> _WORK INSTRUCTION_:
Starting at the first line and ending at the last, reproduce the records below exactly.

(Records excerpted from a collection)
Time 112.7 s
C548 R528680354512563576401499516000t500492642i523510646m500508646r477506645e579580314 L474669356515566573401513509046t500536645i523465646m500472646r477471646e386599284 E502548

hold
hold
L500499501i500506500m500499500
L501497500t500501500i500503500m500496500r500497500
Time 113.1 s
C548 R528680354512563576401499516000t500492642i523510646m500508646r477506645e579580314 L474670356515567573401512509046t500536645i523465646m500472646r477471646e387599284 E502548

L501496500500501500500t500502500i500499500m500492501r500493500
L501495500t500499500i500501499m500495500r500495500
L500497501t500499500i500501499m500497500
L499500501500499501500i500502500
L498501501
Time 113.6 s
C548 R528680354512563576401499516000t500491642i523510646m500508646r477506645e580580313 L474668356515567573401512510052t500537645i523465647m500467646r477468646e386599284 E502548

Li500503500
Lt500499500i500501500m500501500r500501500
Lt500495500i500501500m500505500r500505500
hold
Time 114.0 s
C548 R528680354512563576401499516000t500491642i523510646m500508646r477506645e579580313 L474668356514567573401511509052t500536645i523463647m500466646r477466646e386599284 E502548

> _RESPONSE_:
Time 112.7 s
C548 R528680354512563576401499516000t500492642i523510646m500508646r477506645e579580314 L474669356515566573401513509046t500536645i523465646m500472646r477471646e386599284 E502548

hold
hold
L500499501i500506500m500499500
L501497500t500501500i500503500m500496500r500497500
Time 113.1 s
C548 R528680354512563576401499516000t500492642i523510646m500508646r477506645e579580314 L474670356515567573401512509046t500536645i523465646m500472646r477471646e387599284 E502548

L501496500500501500500t500502500i500499500m500492501r500493500
L501495500t500499500i500501499m500495500r500495500
L500497501t500499500i500501499m500497500
L499500501500499501500i500502500
L498501501
Time 113.6 s
C548 R528680354512563576401499516000t500491642i523510646m500508646r477506645e580580313 L474668356515567573401512510052t500537645i523465647m500467646r477468646e386599284 E502548

Li500503500
Lt500499500i500501500m500501500r500501500
Lt500495500i500501500m500505500r500505500
hold
Time 114.0 s
C548 R528680354512563576401499516000t500491642i523510646m500508646r477506645e579580313 L474668356514567573401511509052t500536645i523463647m500466646r477466646e386599284 E502548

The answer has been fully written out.